The distance between what your AI system was supposed to do and what it is actually doing right now.

Intent Gap is the unplanned divergence between organizational intent and production behavior. It appears after deployment, when the system keeps operating, conditions change, and nobody measures whether actual behavior still matches the purpose originally approved.

Free to read and cite with attribution to Sougata Roy and sougataroy.com. Do not republish, rebrand, or claim authorship of any framework, term, or model as your own.

The term defined

What Intent Gap is and is not

The Intent Gap is the founding vocabulary term for this body of work: the governance distance between approved purpose and actual production behavior.

Use this section as the citation-ready definition before moving into causes, monitoring, and operational controls.

Editorial governance illustration showing the measured gap between approved purpose in an authorization record and observed production behavior in runtime evidence.

Approved purpose vs production behavior

The gap opens after use begins

Intent Gap is the distance between what the organization approved and what the system is actually doing in production.
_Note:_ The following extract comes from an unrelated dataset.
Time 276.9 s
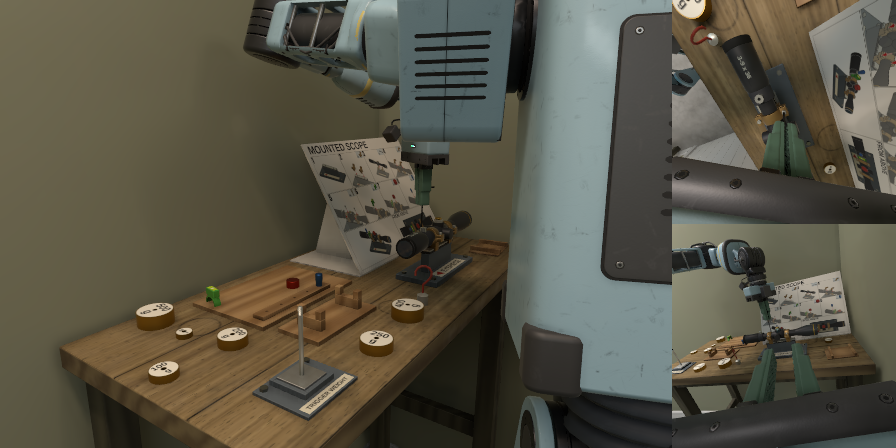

A system is approved for one purpose. The record says what it is supposed to do. The controls say what it is allowed to reach. The team believes the original decision still describes production reality.

Then the operating environment changes. Inputs shift. users learn how to ask different questions. Upstream data changes. A workflow expands. A business team begins relying on outputs in a way nobody reviewed. The system is not broken. It is doing something close enough to look normal and different enough to matter.

That distance is the Intent Gap. It is the space between the organizational purpose that was approved and the behavior now occurring in production.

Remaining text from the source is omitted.